Savon "Blanc de boeuf-santal"
Chez le boucher, il y a quelques semaines:
- Bonjour monsieur, avez-vous du blanc de boeuf?"
- Mmm M'dame, du blanc de boeuf?
Petit air bovin sur le visage (pardon monsieur le boucher, je ne résiste pas...)
Du gras qui entoure les rognons de veau?!
- Oui, s'il vous plait.
Il va vers la porte de la chambre froide, sort deux paquets et se retourne vers moi:
- Vous en voulez combien?
- Euh 500g? 1kg? (Qu'est-ce que j'en sais moi?)
Il se retourne, s'affaire sur l'étal, se retourne à nouveau:
- C'est sûr, vous ne voulez pas les rognons?
- Oh non merci!
S'il savait que la seule fois où j'ai tenté de cuisiner des rognons de veau, j'ai cru que ma cuisine, que dis-je ma maison toute entière, était devenue une immense pissotière.
Tout a fini à la poubelle, même la planche à découper!
Dorénavant je ne mange les rognons (que j'adore en plus) qu'au restaurant.
Vous en connaissez vous des personnes qui cuisinent encore les rognons?
- Bon, il y en a 682g, c'est bon?
- Oui c'est très bien, merci. Combien vous dois-je?
Re-air bovin, il se retourne vers son collègue, re-air bovin x 2 , conciliabule...
- Rien, c'est gratuit ma p'tite dame!
Air bovin ce coup-ci de l'autre côté de l'étal.

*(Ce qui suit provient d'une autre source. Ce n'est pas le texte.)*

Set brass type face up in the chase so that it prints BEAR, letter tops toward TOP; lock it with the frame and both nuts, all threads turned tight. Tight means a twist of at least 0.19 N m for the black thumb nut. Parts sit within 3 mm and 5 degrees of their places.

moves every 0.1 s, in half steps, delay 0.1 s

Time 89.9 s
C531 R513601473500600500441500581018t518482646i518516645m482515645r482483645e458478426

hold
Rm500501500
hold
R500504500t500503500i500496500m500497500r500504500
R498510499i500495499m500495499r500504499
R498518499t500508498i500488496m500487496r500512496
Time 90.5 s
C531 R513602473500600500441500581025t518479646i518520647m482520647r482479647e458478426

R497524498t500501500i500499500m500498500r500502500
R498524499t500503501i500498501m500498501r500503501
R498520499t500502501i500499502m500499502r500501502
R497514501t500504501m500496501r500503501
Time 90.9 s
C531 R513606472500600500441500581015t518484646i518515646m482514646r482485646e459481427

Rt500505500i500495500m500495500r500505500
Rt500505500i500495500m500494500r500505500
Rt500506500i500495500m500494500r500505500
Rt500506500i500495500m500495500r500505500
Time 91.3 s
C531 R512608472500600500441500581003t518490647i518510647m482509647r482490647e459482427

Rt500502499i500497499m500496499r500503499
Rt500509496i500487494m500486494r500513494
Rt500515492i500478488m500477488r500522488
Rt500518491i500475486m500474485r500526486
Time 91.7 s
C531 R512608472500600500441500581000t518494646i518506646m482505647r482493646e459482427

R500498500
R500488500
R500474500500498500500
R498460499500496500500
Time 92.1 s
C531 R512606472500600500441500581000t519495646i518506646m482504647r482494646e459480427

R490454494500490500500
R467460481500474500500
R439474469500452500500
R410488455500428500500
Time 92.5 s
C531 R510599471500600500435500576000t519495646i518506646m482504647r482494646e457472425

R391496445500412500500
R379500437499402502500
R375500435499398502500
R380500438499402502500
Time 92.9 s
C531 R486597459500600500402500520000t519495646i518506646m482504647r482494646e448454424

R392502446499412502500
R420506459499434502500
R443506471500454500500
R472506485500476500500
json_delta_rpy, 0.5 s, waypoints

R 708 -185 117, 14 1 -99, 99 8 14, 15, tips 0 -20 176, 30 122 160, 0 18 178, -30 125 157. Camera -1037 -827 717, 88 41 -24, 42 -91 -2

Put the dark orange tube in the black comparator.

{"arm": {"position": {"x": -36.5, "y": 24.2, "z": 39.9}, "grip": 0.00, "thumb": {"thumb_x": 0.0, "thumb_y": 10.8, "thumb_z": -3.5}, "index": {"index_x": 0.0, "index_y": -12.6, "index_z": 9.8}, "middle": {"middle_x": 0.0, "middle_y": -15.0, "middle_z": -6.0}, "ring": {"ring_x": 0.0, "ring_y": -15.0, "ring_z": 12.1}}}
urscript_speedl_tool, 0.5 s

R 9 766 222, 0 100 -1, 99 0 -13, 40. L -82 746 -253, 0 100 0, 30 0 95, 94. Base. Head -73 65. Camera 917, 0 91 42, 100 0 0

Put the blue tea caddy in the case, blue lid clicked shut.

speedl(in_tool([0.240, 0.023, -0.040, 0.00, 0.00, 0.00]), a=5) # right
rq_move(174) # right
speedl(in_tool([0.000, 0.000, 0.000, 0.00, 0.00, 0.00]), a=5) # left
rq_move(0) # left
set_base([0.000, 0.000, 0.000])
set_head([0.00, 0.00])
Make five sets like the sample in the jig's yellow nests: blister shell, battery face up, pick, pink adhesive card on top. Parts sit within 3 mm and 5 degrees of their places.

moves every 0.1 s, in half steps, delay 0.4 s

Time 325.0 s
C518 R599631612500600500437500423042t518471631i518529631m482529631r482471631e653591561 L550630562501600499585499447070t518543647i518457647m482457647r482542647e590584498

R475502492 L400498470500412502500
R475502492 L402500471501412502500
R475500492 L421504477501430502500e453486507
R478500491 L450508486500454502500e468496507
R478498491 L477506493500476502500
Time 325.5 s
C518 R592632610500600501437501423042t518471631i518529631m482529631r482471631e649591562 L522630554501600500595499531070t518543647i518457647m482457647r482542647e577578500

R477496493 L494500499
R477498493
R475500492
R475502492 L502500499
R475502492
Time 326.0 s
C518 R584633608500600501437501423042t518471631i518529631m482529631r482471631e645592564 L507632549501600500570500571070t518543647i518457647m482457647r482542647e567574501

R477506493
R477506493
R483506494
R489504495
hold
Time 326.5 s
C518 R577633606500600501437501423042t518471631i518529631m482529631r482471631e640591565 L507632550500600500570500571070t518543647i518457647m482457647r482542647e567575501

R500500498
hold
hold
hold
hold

Merci monsieur le boucher, vous venez de contribuer à faire avancer la science savonnière!
Arrivée à la maison, j'ai fait fondre tout doucement le magma un peu sanguinolent qu'il m'avait donné.
J'ai filtré à travers un tamis en nylon très fin et mis au réfrigérateur.
Le blanc de boeuf se présente comme beaucoup de graisses animales (gras de canard, gras d'oie, saindoux, émeu...). C'est blanc, très fin et ça pénètre superbement la peau sans laisser de gras.
Je regrette de ne pas avoir pu en obtenir en bio.
"Blanc de boeuf-santal".
On fait ce qu'on peut pour rendre le gras qui entoure les rognons de veau un peu glamour...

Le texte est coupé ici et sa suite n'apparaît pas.